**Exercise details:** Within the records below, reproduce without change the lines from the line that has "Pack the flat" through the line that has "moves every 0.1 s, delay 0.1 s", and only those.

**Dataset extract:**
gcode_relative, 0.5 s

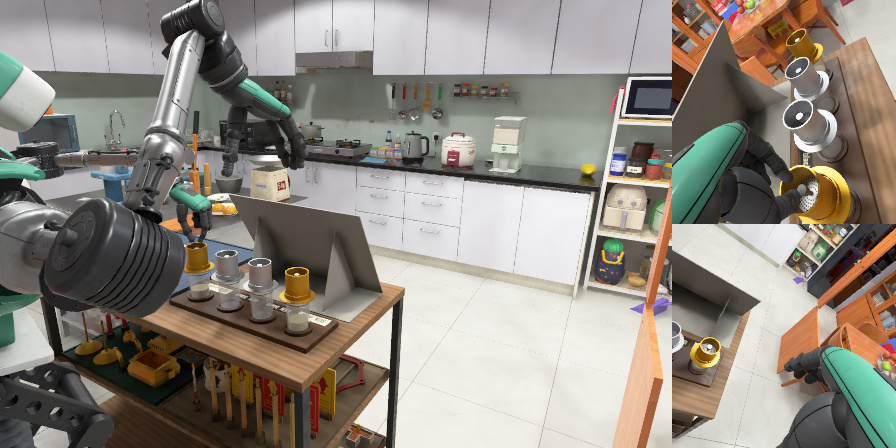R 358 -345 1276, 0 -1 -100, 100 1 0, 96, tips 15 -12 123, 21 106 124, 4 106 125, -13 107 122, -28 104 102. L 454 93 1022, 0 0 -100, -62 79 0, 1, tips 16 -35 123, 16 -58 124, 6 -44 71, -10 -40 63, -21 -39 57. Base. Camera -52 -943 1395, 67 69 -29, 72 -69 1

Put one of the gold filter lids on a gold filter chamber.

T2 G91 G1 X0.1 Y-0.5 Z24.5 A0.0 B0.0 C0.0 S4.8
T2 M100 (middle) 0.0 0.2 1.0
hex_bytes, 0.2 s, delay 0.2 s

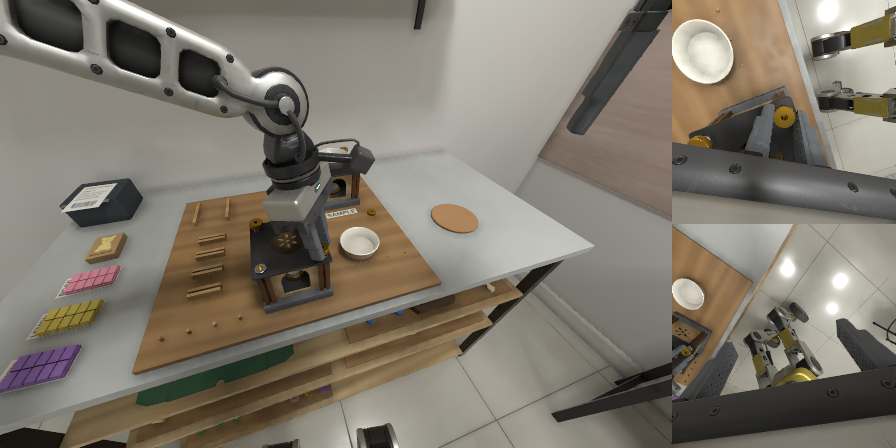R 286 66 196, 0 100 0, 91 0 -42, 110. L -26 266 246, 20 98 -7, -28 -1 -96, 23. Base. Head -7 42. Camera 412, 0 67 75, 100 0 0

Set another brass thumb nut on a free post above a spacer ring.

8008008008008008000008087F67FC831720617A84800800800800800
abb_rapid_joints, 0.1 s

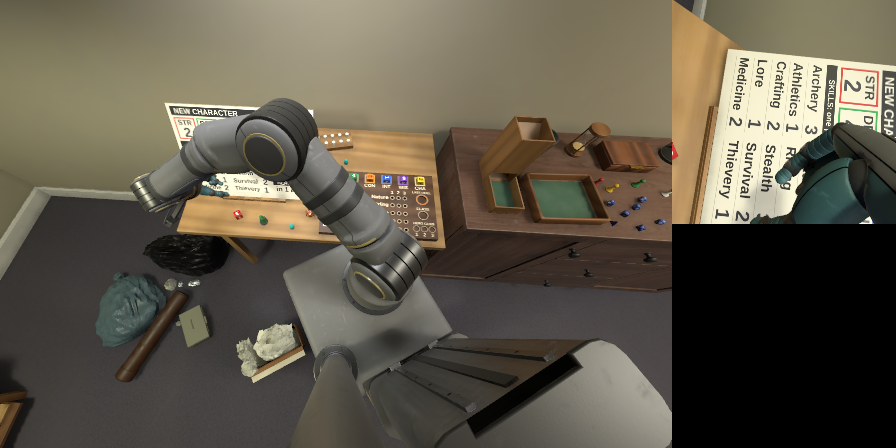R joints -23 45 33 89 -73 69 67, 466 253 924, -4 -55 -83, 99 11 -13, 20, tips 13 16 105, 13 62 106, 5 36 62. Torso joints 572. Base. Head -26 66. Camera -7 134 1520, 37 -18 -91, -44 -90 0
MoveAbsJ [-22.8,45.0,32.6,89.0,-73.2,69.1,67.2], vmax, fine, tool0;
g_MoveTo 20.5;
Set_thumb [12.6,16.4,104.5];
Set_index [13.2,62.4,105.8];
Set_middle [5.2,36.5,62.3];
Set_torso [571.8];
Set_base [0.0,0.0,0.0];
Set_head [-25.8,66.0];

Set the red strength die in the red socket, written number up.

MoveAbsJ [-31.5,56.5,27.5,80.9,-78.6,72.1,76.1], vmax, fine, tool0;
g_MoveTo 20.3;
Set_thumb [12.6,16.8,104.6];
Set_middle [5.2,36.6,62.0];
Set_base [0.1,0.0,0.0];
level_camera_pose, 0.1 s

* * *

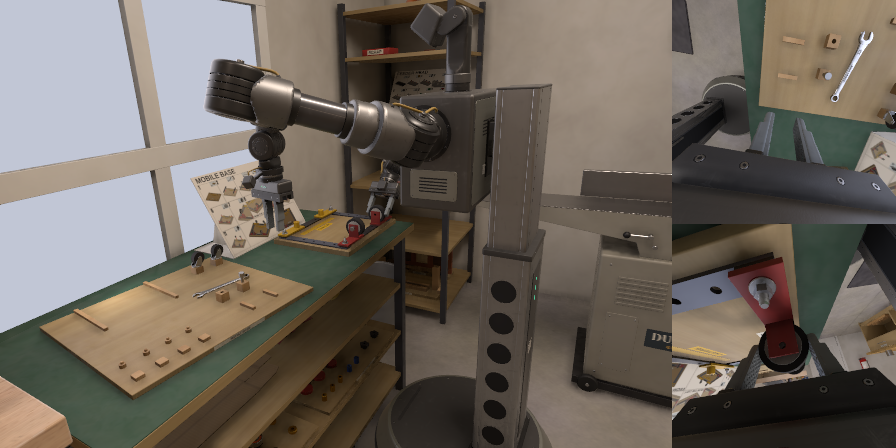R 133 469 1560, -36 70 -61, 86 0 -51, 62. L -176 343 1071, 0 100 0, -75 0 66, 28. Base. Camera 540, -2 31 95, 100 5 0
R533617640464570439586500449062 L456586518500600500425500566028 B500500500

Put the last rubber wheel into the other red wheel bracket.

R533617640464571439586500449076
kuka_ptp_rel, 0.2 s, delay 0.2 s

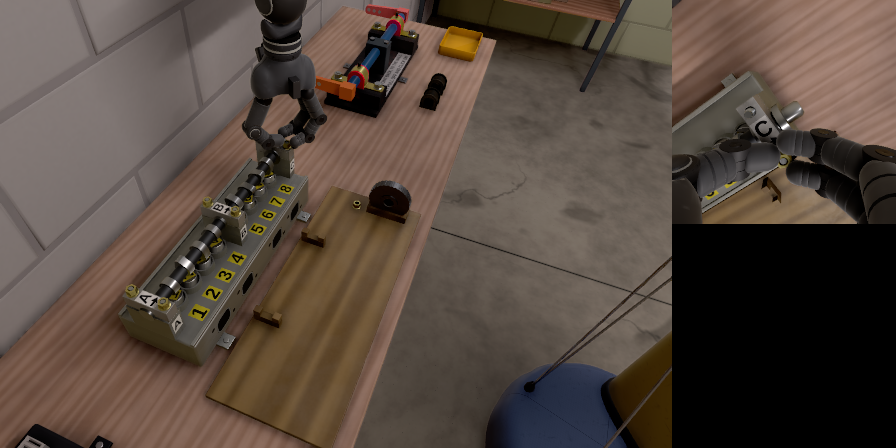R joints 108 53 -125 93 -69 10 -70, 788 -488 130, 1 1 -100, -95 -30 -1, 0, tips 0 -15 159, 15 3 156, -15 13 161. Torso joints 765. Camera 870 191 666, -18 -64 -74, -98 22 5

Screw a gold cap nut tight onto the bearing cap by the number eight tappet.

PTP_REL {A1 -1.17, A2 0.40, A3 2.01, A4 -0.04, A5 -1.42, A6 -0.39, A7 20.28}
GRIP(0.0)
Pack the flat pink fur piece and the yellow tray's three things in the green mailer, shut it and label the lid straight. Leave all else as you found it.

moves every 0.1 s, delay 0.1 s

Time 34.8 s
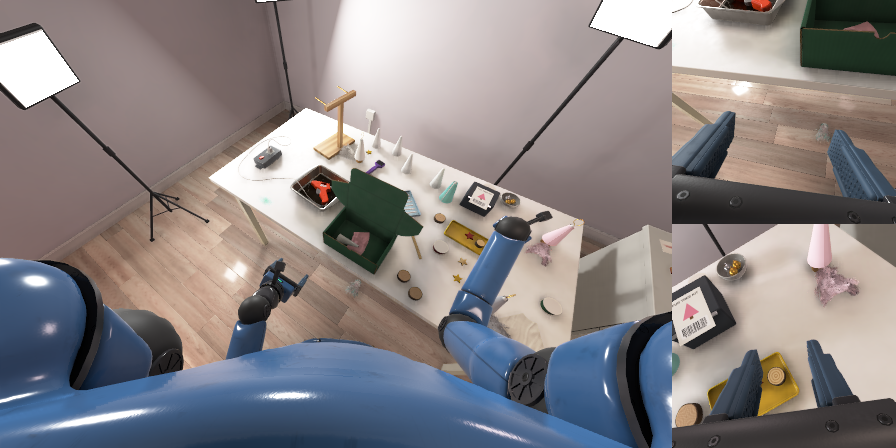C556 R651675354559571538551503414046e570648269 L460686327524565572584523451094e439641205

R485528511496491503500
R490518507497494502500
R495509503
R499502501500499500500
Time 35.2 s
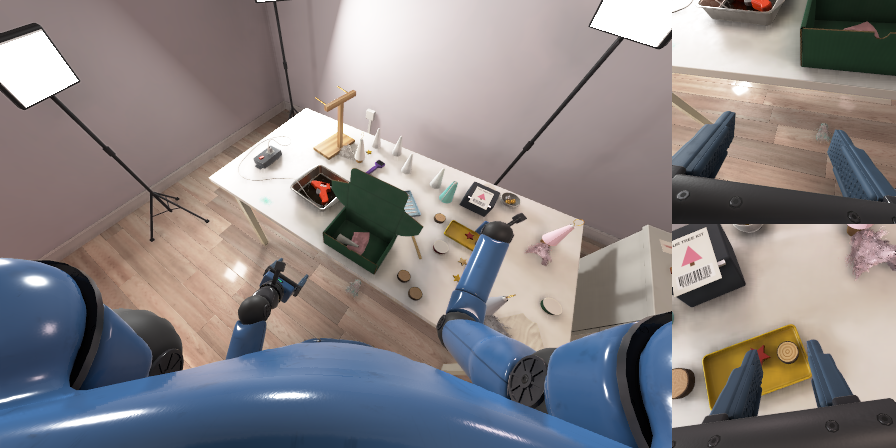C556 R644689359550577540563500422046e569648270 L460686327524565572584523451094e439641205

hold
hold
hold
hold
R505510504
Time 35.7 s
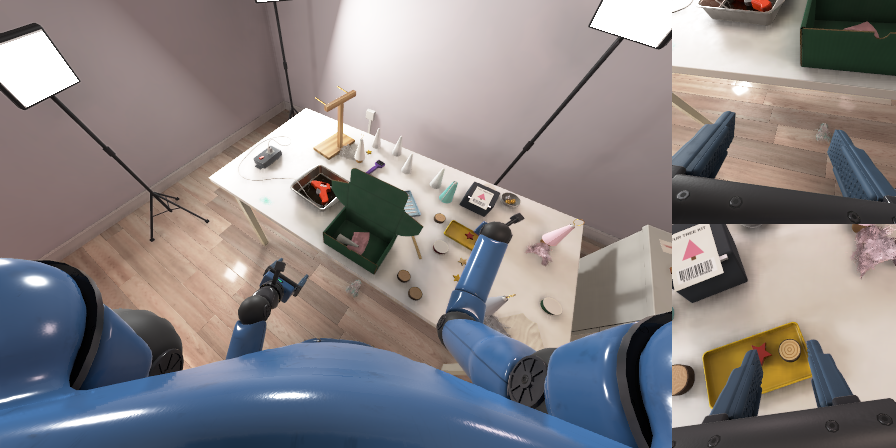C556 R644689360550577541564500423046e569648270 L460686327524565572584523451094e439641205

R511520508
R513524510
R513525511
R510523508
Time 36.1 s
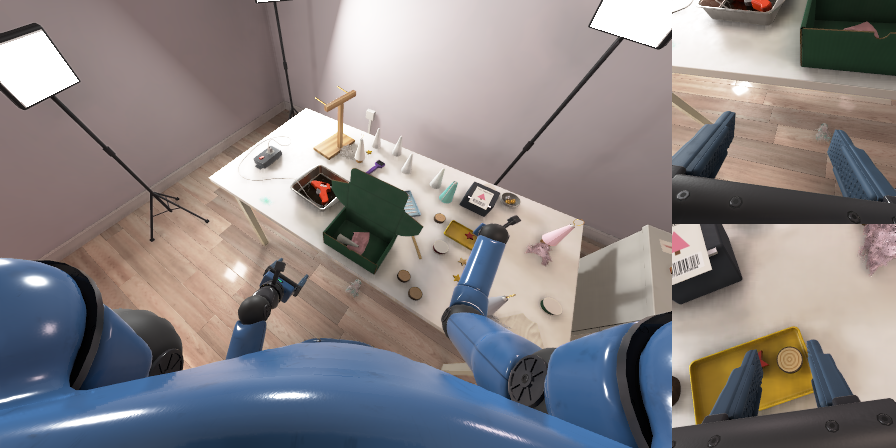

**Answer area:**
Pack the flat pink fur piece and the yellow tray's three things in the green mailer, shut it and label the lid straight. Leave all else as you found it.

moves every 0.1 s, delay 0.1 s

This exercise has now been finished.